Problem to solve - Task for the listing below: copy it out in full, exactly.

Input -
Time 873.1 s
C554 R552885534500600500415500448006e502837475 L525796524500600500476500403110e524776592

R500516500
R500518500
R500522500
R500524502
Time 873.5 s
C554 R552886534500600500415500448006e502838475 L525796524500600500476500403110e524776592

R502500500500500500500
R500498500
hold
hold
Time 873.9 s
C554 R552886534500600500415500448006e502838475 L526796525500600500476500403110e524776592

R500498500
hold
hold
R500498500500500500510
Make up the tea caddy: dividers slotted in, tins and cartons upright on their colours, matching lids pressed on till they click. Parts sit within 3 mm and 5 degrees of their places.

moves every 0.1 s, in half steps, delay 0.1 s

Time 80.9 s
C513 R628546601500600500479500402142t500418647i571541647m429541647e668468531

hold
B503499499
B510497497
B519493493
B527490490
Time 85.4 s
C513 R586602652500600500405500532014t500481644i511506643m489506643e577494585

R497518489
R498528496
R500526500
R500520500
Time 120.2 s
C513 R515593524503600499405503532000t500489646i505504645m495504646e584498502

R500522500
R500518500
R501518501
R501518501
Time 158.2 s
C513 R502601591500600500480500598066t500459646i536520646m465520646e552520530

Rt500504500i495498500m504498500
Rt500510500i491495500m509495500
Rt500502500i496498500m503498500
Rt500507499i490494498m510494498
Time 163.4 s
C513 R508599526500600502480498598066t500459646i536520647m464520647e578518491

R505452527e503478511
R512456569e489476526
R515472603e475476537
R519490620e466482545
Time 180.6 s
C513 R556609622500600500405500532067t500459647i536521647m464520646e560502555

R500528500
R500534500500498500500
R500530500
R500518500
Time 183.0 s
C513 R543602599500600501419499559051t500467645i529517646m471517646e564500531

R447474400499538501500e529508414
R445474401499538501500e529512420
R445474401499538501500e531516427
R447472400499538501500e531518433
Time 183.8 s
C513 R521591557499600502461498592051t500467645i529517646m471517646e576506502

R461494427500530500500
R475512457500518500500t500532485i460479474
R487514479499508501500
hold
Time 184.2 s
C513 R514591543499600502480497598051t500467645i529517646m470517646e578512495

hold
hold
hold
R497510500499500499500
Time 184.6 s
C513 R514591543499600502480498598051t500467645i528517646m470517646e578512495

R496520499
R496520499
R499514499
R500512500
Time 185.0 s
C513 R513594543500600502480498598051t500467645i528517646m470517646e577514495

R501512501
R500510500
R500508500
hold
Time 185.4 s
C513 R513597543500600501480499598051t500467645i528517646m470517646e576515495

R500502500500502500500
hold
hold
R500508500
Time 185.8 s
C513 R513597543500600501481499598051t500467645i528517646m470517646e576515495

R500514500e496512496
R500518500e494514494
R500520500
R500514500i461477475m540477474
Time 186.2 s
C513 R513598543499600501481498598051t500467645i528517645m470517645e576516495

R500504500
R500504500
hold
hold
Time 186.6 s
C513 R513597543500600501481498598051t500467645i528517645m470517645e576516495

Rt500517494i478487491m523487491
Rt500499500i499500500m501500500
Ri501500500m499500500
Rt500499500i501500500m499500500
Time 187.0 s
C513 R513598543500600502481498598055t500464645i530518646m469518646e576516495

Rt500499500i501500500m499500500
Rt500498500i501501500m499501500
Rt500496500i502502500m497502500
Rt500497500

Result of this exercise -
Time 873.1 s
C554 R552885534500600500415500448006e502837475 L525796524500600500476500403110e524776592

R500516500
R500518500
R500522500
R500524502
Time 873.5 s
C554 R552886534500600500415500448006e502838475 L525796524500600500476500403110e524776592

R502500500500500500500
R500498500
hold
hold
Time 873.9 s
C554 R552886534500600500415500448006e502838475 L526796525500600500476500403110e524776592

R500498500
hold
hold
R500498500500500500510
Make up the tea caddy: dividers slotted in, tins and cartons upright on their colours, matching lids pressed on till they click. Parts sit within 3 mm and 5 degrees of their places.

moves every 0.1 s, in half steps, delay 0.1 s

Time 80.9 s
C513 R628546601500600500479500402142t500418647i571541647m429541647e668468531

hold
B503499499
B510497497
B519493493
B527490490
Time 85.4 s
C513 R586602652500600500405500532014t500481644i511506643m489506643e577494585

R497518489
R498528496
R500526500
R500520500
Time 120.2 s
C513 R515593524503600499405503532000t500489646i505504645m495504646e584498502

R500522500
R500518500
R501518501
R501518501
Time 158.2 s
C513 R502601591500600500480500598066t500459646i536520646m465520646e552520530

Rt500504500i495498500m504498500
Rt500510500i491495500m509495500
Rt500502500i496498500m503498500
Rt500507499i490494498m510494498
Time 163.4 s
C513 R508599526500600502480498598066t500459646i536520647m464520647e578518491

R505452527e503478511
R512456569e489476526
R515472603e475476537
R519490620e466482545
Time 180.6 s
C513 R556609622500600500405500532067t500459647i536521647m464520646e560502555

R500528500
R500534500500498500500
R500530500
R500518500
Time 183.0 s
C513 R543602599500600501419499559051t500467645i529517646m471517646e564500531

R447474400499538501500e529508414
R445474401499538501500e529512420
R445474401499538501500e531516427
R447472400499538501500e531518433
Time 183.8 s
C513 R521591557499600502461498592051t500467645i529517646m471517646e576506502

R461494427500530500500
R475512457500518500500t500532485i460479474
R487514479499508501500
hold
Time 184.2 s
C513 R514591543499600502480497598051t500467645i529517646m470517646e578512495

hold
hold
hold
R497510500499500499500
Time 184.6 s
C513 R514591543499600502480498598051t500467645i528517646m470517646e578512495

R496520499
R496520499
R499514499
R500512500
Time 185.0 s
C513 R513594543500600502480498598051t500467645i528517646m470517646e577514495

R501512501
R500510500
R500508500
hold
Time 185.4 s
C513 R513597543500600501480499598051t500467645i528517646m470517646e576515495

R500502500500502500500
hold
hold
R500508500
Time 185.8 s
C513 R513597543500600501481499598051t500467645i528517646m470517646e576515495

R500514500e496512496
R500518500e494514494
R500520500
R500514500i461477475m540477474
Time 186.2 s
C513 R513598543499600501481498598051t500467645i528517645m470517645e576516495

R500504500
R500504500
hold
hold
Time 186.6 s
C513 R513597543500600501481498598051t500467645i528517645m470517645e576516495

Rt500517494i478487491m523487491
Rt500499500i499500500m501500500
Ri501500500m499500500
Rt500499500i501500500m499500500
Time 187.0 s
C513 R513598543500600502481498598055t500464645i530518646m469518646e576516495

Rt500499500i501500500m499500500
Rt500498500i501501500m499501500
Rt500496500i502502500m497502500
Rt500497500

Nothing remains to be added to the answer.